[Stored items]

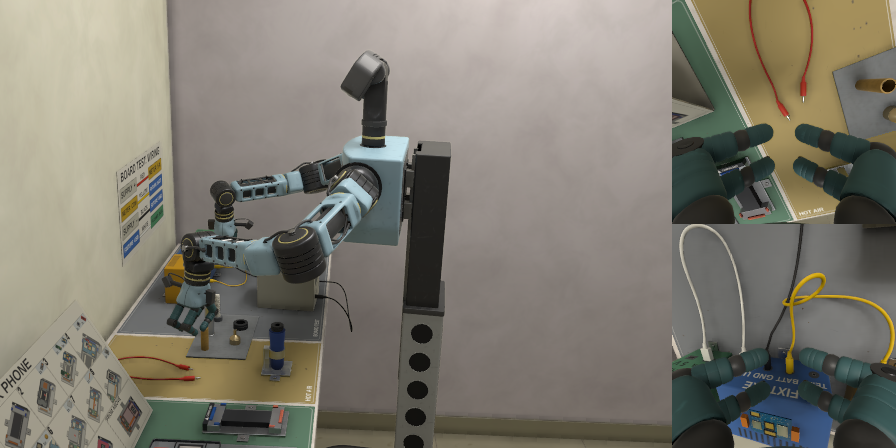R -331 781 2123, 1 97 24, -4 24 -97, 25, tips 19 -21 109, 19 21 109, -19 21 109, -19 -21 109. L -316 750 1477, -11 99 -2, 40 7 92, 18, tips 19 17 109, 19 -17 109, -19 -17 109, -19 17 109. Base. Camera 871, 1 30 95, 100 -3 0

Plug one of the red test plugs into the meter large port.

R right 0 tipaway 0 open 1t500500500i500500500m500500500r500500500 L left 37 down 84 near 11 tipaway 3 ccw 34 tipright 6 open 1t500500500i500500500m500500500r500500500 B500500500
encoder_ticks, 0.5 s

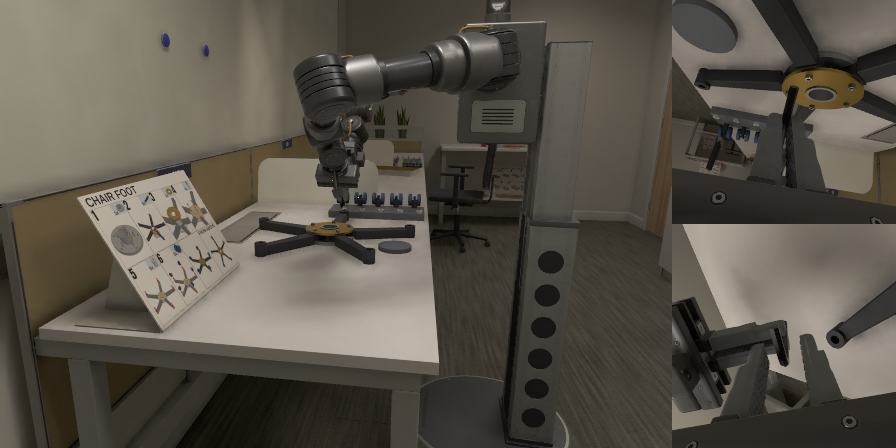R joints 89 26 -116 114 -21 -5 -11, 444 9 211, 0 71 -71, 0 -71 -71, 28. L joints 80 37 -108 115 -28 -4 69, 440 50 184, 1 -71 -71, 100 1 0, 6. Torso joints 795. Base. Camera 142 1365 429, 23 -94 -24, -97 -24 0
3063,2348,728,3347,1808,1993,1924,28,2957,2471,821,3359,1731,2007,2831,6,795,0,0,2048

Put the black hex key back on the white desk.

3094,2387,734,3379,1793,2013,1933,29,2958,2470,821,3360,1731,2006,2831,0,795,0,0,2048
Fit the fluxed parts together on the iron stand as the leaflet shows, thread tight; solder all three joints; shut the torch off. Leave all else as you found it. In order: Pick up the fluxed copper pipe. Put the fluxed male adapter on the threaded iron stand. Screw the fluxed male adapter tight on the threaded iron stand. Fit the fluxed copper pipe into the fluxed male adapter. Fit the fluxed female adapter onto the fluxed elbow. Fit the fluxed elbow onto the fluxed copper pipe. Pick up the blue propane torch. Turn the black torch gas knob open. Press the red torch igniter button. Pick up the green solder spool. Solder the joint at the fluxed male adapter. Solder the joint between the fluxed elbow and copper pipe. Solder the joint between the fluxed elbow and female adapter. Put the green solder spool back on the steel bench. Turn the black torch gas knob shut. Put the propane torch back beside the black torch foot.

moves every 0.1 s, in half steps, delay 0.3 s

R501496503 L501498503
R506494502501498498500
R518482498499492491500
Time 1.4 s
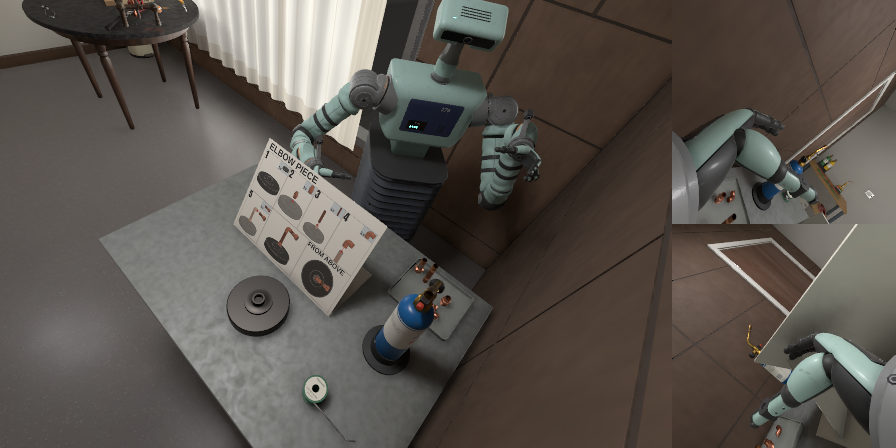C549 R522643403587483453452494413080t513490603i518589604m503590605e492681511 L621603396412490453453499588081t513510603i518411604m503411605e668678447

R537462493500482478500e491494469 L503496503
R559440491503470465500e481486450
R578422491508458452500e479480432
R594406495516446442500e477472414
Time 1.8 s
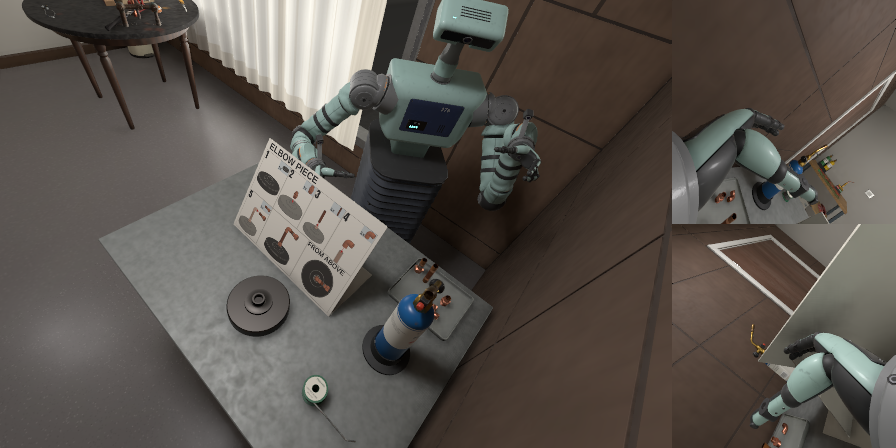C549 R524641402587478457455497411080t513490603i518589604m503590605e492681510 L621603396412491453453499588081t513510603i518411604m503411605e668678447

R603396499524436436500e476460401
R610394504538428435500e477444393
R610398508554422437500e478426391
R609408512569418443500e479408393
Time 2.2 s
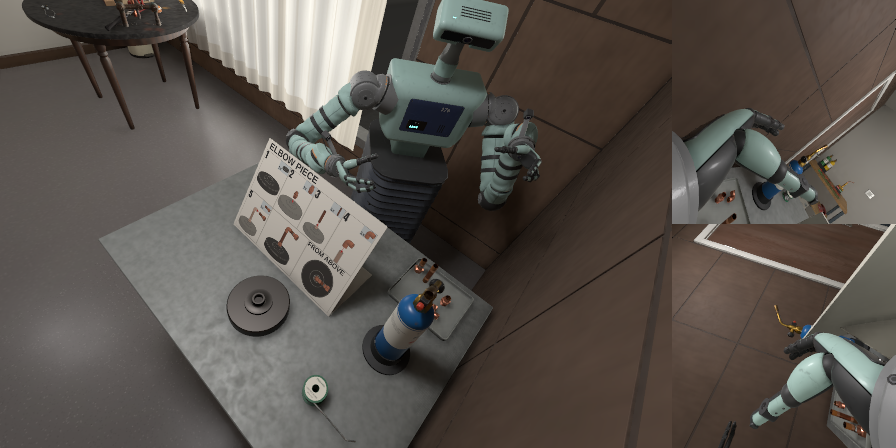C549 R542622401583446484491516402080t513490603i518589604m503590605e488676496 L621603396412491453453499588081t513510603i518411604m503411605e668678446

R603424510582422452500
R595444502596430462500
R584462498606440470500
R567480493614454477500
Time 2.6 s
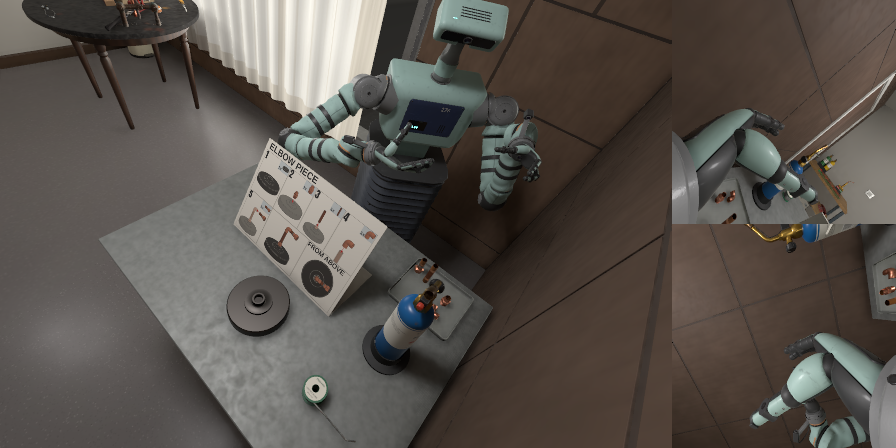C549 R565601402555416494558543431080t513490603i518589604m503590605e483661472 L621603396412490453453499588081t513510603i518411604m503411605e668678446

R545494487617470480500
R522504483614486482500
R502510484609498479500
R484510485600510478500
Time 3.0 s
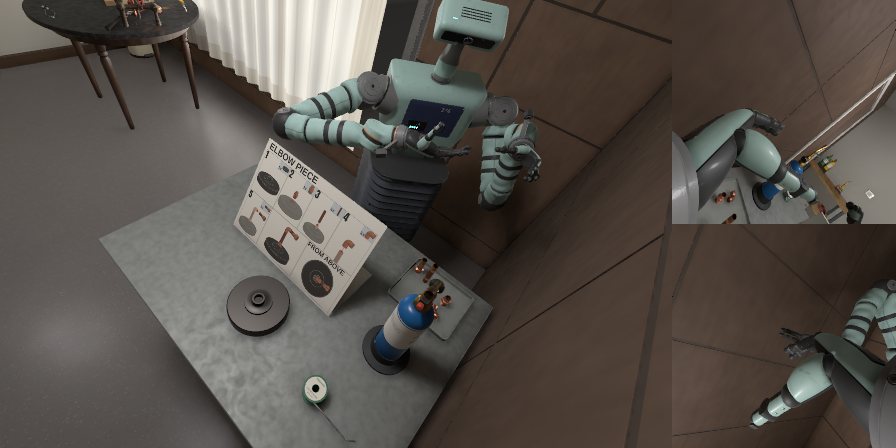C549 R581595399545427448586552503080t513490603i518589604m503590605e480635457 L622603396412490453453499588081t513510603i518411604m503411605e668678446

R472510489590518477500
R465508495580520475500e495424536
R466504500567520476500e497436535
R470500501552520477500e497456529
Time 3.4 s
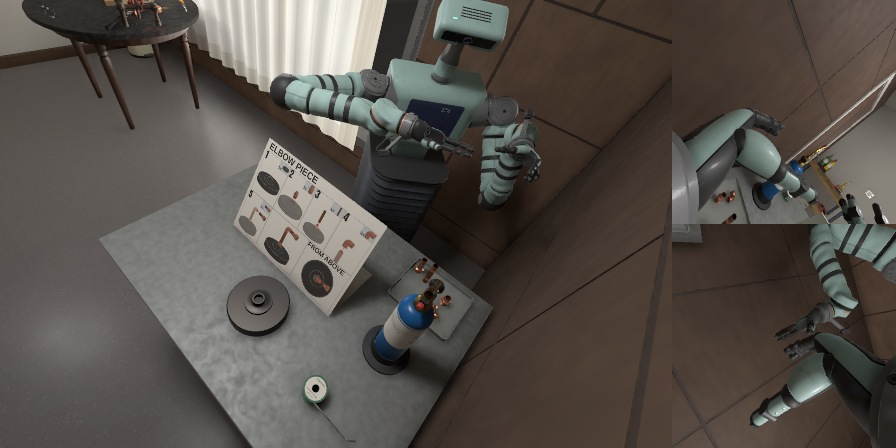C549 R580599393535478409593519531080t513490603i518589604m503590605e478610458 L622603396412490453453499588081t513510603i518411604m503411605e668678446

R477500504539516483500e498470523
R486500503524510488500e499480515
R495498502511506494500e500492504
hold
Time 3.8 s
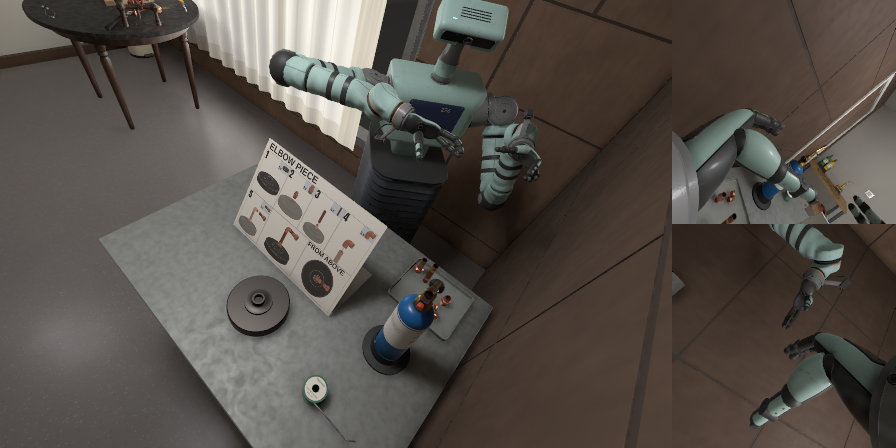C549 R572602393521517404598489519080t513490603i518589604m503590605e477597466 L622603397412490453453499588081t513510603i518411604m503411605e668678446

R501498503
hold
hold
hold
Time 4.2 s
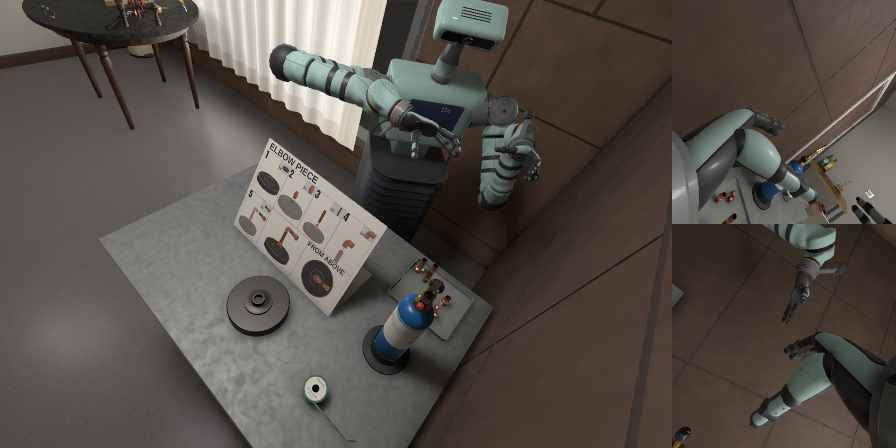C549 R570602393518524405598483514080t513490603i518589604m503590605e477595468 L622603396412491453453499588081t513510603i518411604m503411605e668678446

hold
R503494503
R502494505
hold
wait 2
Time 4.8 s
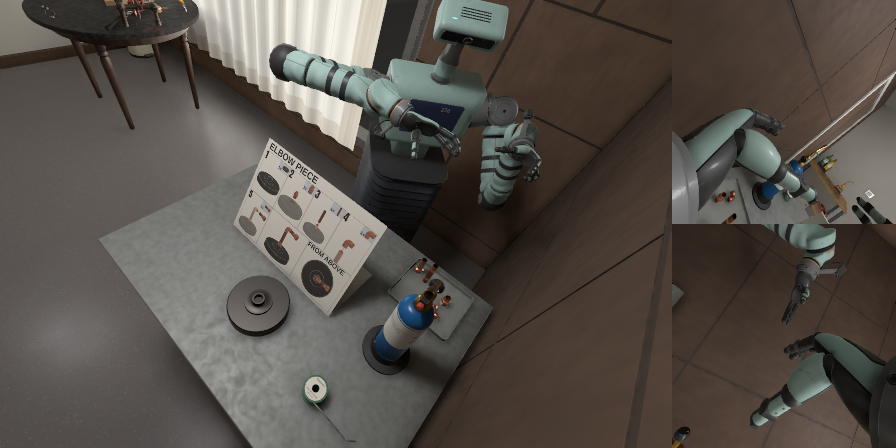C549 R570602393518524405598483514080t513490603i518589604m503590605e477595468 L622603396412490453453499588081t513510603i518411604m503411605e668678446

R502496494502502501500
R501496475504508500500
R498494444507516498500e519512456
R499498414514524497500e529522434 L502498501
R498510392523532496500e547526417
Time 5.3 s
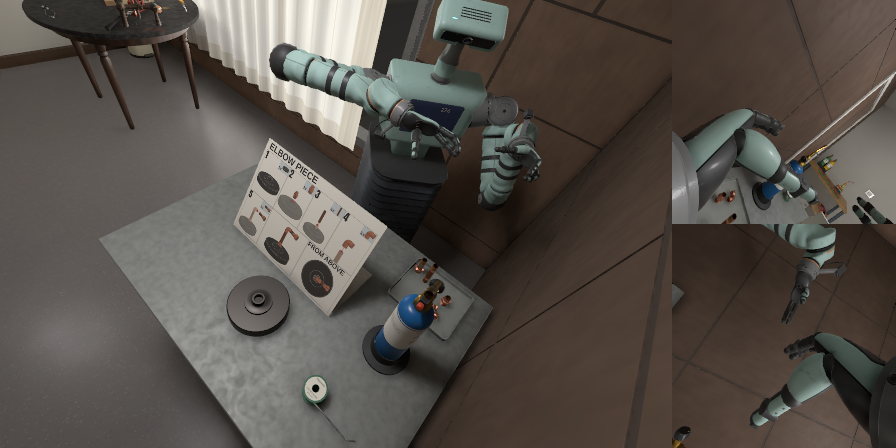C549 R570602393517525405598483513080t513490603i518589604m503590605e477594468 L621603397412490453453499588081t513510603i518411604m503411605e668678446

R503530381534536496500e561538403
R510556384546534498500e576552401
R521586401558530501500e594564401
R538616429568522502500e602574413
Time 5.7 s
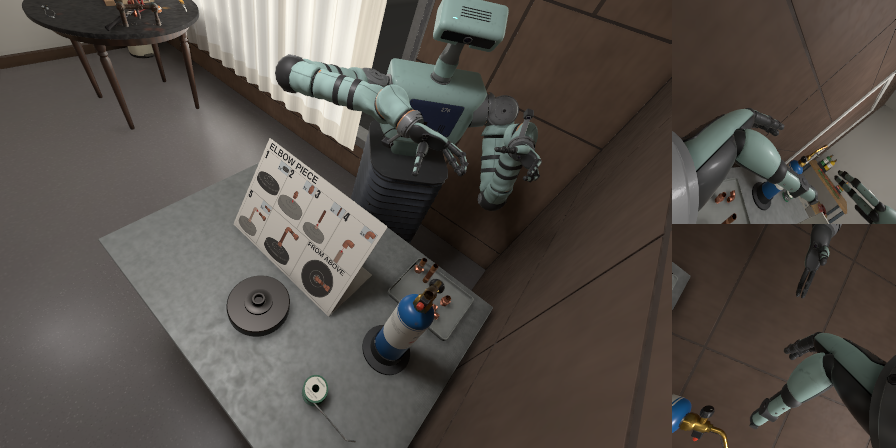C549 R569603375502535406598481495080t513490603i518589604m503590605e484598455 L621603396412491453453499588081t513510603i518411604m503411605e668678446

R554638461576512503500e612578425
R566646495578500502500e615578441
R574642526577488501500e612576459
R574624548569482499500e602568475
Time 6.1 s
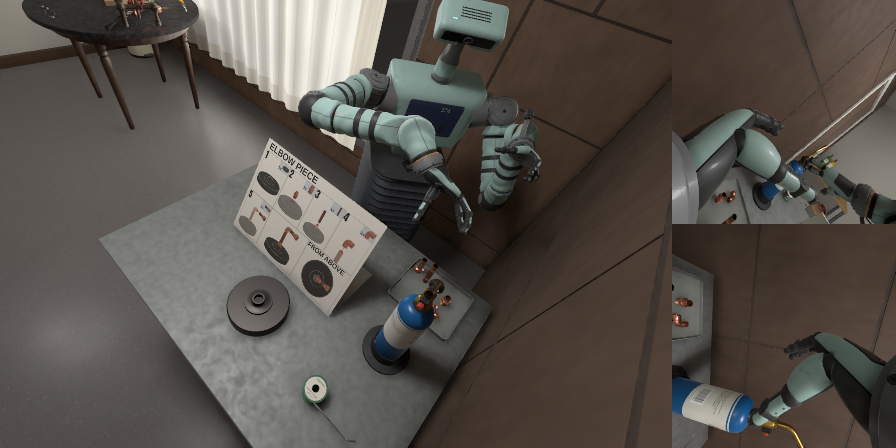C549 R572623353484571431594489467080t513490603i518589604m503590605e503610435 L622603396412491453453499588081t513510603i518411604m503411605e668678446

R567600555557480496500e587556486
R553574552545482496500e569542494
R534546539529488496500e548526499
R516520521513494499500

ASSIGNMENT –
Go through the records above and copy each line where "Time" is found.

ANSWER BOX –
Time 1.4 s
Time 1.8 s
Time 2.2 s
Time 2.6 s
Time 3.0 s
Time 3.4 s
Time 3.8 s
Time 4.2 s
Time 4.8 s
Time 5.3 s
Time 5.7 s
Time 6.1 s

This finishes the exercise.